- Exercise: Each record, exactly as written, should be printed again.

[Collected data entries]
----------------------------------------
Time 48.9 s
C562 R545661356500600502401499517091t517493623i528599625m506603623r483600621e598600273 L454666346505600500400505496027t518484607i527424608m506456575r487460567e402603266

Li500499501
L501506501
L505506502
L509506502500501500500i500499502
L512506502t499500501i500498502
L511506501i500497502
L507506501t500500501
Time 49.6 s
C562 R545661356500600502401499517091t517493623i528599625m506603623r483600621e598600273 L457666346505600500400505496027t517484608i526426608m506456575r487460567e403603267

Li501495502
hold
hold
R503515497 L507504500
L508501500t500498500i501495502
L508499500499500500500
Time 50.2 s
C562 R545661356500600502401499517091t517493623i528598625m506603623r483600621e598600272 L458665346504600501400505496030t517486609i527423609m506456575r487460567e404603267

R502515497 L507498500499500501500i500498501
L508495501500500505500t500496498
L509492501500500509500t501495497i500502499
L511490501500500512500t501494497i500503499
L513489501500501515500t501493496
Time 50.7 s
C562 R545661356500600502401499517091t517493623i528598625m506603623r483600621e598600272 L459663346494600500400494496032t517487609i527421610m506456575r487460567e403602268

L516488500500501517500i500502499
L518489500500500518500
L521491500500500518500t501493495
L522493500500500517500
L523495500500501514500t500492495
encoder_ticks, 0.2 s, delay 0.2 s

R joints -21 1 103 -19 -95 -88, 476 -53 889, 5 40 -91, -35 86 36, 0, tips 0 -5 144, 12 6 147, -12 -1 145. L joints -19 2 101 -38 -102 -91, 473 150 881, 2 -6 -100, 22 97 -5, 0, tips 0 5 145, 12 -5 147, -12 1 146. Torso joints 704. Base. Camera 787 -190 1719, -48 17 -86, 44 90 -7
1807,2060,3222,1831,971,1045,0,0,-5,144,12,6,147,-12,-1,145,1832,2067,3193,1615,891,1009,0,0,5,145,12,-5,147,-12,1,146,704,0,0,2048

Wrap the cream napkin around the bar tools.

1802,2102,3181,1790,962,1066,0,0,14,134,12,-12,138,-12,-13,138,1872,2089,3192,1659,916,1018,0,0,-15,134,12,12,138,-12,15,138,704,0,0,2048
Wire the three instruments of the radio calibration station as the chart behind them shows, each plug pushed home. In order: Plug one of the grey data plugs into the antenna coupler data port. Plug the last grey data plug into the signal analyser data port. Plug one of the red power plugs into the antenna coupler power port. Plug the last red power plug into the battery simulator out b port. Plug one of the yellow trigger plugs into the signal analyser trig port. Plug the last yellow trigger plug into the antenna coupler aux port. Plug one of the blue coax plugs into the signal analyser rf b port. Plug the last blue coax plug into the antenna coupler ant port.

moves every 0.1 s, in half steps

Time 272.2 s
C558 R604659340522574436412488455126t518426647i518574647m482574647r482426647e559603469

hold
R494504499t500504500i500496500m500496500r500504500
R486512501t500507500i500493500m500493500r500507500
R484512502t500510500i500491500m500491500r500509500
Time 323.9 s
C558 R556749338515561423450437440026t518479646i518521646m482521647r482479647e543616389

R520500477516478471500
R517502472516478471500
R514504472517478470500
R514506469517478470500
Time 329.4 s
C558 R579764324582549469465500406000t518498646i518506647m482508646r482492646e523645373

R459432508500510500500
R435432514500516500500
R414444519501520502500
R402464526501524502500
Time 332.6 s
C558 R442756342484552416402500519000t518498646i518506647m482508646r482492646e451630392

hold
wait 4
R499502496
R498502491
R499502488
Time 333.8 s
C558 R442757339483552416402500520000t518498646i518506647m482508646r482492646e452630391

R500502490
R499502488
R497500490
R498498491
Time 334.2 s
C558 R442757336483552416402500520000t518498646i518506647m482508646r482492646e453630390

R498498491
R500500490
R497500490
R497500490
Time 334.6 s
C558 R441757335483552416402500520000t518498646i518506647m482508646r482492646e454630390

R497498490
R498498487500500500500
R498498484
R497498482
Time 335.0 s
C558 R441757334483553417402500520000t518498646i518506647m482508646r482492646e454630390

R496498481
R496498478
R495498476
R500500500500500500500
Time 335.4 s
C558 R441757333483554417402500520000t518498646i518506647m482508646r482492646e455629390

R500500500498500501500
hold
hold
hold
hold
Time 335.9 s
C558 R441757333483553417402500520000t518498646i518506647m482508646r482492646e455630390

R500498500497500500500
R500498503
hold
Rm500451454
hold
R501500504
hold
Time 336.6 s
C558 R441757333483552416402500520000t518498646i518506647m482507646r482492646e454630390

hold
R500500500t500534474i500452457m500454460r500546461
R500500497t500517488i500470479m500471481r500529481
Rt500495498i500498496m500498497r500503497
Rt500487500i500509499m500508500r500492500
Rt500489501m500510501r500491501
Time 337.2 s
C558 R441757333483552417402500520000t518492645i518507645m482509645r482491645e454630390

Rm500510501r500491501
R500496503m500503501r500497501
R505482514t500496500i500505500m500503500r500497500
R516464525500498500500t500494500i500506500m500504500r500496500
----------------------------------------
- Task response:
Time 48.9 s
C562 R545661356500600502401499517091t517493623i528599625m506603623r483600621e598600273 L454666346505600500400505496027t518484607i527424608m506456575r487460567e402603266

Li500499501
L501506501
L505506502
L509506502500501500500i500499502
L512506502t499500501i500498502
L511506501i500497502
L507506501t500500501
Time 49.6 s
C562 R545661356500600502401499517091t517493623i528599625m506603623r483600621e598600273 L457666346505600500400505496027t517484608i526426608m506456575r487460567e403603267

Li501495502
hold
hold
R503515497 L507504500
L508501500t500498500i501495502
L508499500499500500500
Time 50.2 s
C562 R545661356500600502401499517091t517493623i528598625m506603623r483600621e598600272 L458665346504600501400505496030t517486609i527423609m506456575r487460567e404603267

R502515497 L507498500499500501500i500498501
L508495501500500505500t500496498
L509492501500500509500t501495497i500502499
L511490501500500512500t501494497i500503499
L513489501500501515500t501493496
Time 50.7 s
C562 R545661356500600502401499517091t517493623i528598625m506603623r483600621e598600272 L459663346494600500400494496032t517487609i527421610m506456575r487460567e403602268

L516488500500501517500i500502499
L518489500500500518500
L521491500500500518500t501493495
L522493500500500517500
L523495500500501514500t500492495
encoder_ticks, 0.2 s, delay 0.2 s

R joints -21 1 103 -19 -95 -88, 476 -53 889, 5 40 -91, -35 86 36, 0, tips 0 -5 144, 12 6 147, -12 -1 145. L joints -19 2 101 -38 -102 -91, 473 150 881, 2 -6 -100, 22 97 -5, 0, tips 0 5 145, 12 -5 147, -12 1 146. Torso joints 704. Base. Camera 787 -190 1719, -48 17 -86, 44 90 -7
1807,2060,3222,1831,971,1045,0,0,-5,144,12,6,147,-12,-1,145,1832,2067,3193,1615,891,1009,0,0,5,145,12,-5,147,-12,1,146,704,0,0,2048

Wrap the cream napkin around the bar tools.

1802,2102,3181,1790,962,1066,0,0,14,134,12,-12,138,-12,-13,138,1872,2089,3192,1659,916,1018,0,0,-15,134,12,12,138,-12,15,138,704,0,0,2048
Wire the three instruments of the radio calibration station as the chart behind them shows, each plug pushed home. In order: Plug one of the grey data plugs into the antenna coupler data port. Plug the last grey data plug into the signal analyser data port. Plug one of the red power plugs into the antenna coupler power port. Plug the last red power plug into the battery simulator out b port. Plug one of the yellow trigger plugs into the signal analyser trig port. Plug the last yellow trigger plug into the antenna coupler aux port. Plug one of the blue coax plugs into the signal analyser rf b port. Plug the last blue coax plug into the antenna coupler ant port.

moves every 0.1 s, in half steps

Time 272.2 s
C558 R604659340522574436412488455126t518426647i518574647m482574647r482426647e559603469

hold
R494504499t500504500i500496500m500496500r500504500
R486512501t500507500i500493500m500493500r500507500
R484512502t500510500i500491500m500491500r500509500
Time 323.9 s
C558 R556749338515561423450437440026t518479646i518521646m482521647r482479647e543616389

R520500477516478471500
R517502472516478471500
R514504472517478470500
R514506469517478470500
Time 329.4 s
C558 R579764324582549469465500406000t518498646i518506647m482508646r482492646e523645373

R459432508500510500500
R435432514500516500500
R414444519501520502500
R402464526501524502500
Time 332.6 s
C558 R442756342484552416402500519000t518498646i518506647m482508646r482492646e451630392

hold
wait 4
R499502496
R498502491
R499502488
Time 333.8 s
C558 R442757339483552416402500520000t518498646i518506647m482508646r482492646e452630391

R500502490
R499502488
R497500490
R498498491
Time 334.2 s
C558 R442757336483552416402500520000t518498646i518506647m482508646r482492646e453630390

R498498491
R500500490
R497500490
R497500490
Time 334.6 s
C558 R441757335483552416402500520000t518498646i518506647m482508646r482492646e454630390

R497498490
R498498487500500500500
R498498484
R497498482
Time 335.0 s
C558 R441757334483553417402500520000t518498646i518506647m482508646r482492646e454630390

R496498481
R496498478
R495498476
R500500500500500500500
Time 335.4 s
C558 R441757333483554417402500520000t518498646i518506647m482508646r482492646e455629390

R500500500498500501500
hold
hold
hold
hold
Time 335.9 s
C558 R441757333483553417402500520000t518498646i518506647m482508646r482492646e455630390

R500498500497500500500
R500498503
hold
Rm500451454
hold
R501500504
hold
Time 336.6 s
C558 R441757333483552416402500520000t518498646i518506647m482507646r482492646e454630390

hold
R500500500t500534474i500452457m500454460r500546461
R500500497t500517488i500470479m500471481r500529481
Rt500495498i500498496m500498497r500503497
Rt500487500i500509499m500508500r500492500
Rt500489501m500510501r500491501
Time 337.2 s
C558 R441757333483552417402500520000t518492645i518507645m482509645r482491645e454630390

Rm500510501r500491501
R500496503m500503501r500497501
R505482514t500496500i500505500m500503500r500497500
R516464525500498500500t500494500i500506500m500504500r500496500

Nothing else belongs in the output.